Public sculptor and textile artist Therese Agnew completed her monumental art quilt, Portrait of a Textile Worker, a 7′ by 9′ fabric portrait of a Bangladeshi textile worker made of hundreds of thousands of clothing labels in 2005. As Agnew reported in 2008, the portrait was “based on a 2002 photograph of a young textile worker in Bangladesh taken … during an unauthorized visit to the factory.” For the project, Agnew collected hundreds of thousands of tiny garment and clothing tags from thousands of people, thereby creating a work of art with communal characteristics. She used individual tags and their texts for gradation, line creation, blocking and contrast. “From twenty feet away,” she wrote in the Museum of Art and Design second lives: remixing the ordinary catalog, “The composition is a representational image of a remote place. As you move closer, the illusionistic devices dissolve into labels as intimately familiar as your own clothes.”
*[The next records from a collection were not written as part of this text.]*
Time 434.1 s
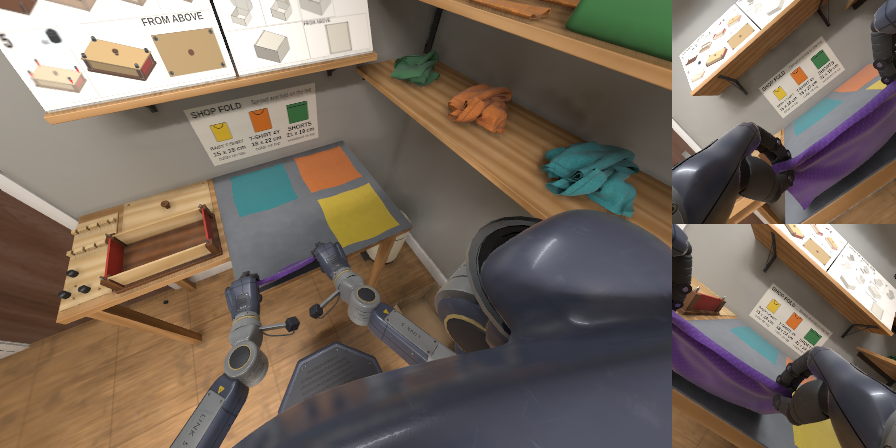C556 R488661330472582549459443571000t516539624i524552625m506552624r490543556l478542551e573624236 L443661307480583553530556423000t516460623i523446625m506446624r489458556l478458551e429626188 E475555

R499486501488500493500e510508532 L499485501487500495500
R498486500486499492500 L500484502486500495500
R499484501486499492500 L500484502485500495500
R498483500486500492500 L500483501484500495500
Therese Agnew Portrait of a Textile Worker

The image of the anonymous textile worker, created from teeny little rectangular commercial product identifiers, is amazingly unique and accessible: the woman in the portrait, representing all her fellow seamstresses, is unforgettable as both paradigm and individual. The panel whose edge she seams, for all its straight linearity, undulates fluidly; the viewer can feel its movement under her hand and can hear the whir of her machine.

Exactly a century after the New York City Triangle Factory fire, news of horrifying fires in Bangladesh factories such as Agnew’s textile worker’s claimed American, European and Asian newspaper headlines.

For DiBenedetto and Agnew, the messages conveyed in The Little Woman and Portrait of a Textile Worker are very similar. The most familiar message is a political one. Economic exploitation leads to more than mere devaluing and dehumanizing: it leads to death. In the global twenty-first century, the Bangladeshi textile workers are as close to New York City blouse-buyers as the early twentieth century newly immigrated lower East Side factory girls were. Now, as then, the textile workers function in daily peril.

But DiBenedetto and Agnew convey important artistic messages as well. The act of creation is so much a part of being human that even in commercial situations where humanity is threatened and denied, art will find its oxygen.

In DiBenedetto’s and Agnew’s hands, art about textiles turns out to be art about humanity.

(Note: DiBenedetto’s larger collection of kinetic sculptures, together with artist statements, can be seen on his website http://garydibenedetto.com/kinetic-sound-sculptures. Therese Agnew’s 2005 Portrait of a Textile Worker, originally displayed in the Museum of Art and Design’s 2008 exhibit second lives: remixing the ordinary, and discussed in that catalog, is now on display again at MAD as part of its current exhibit Re: Collection (April 1, 2014 – September 7, 2014). The photograph of Agnew’s Portrait of a Textile Worker, provided by the Museum of Art and Design, is courtesy of Peter DiAntoni.)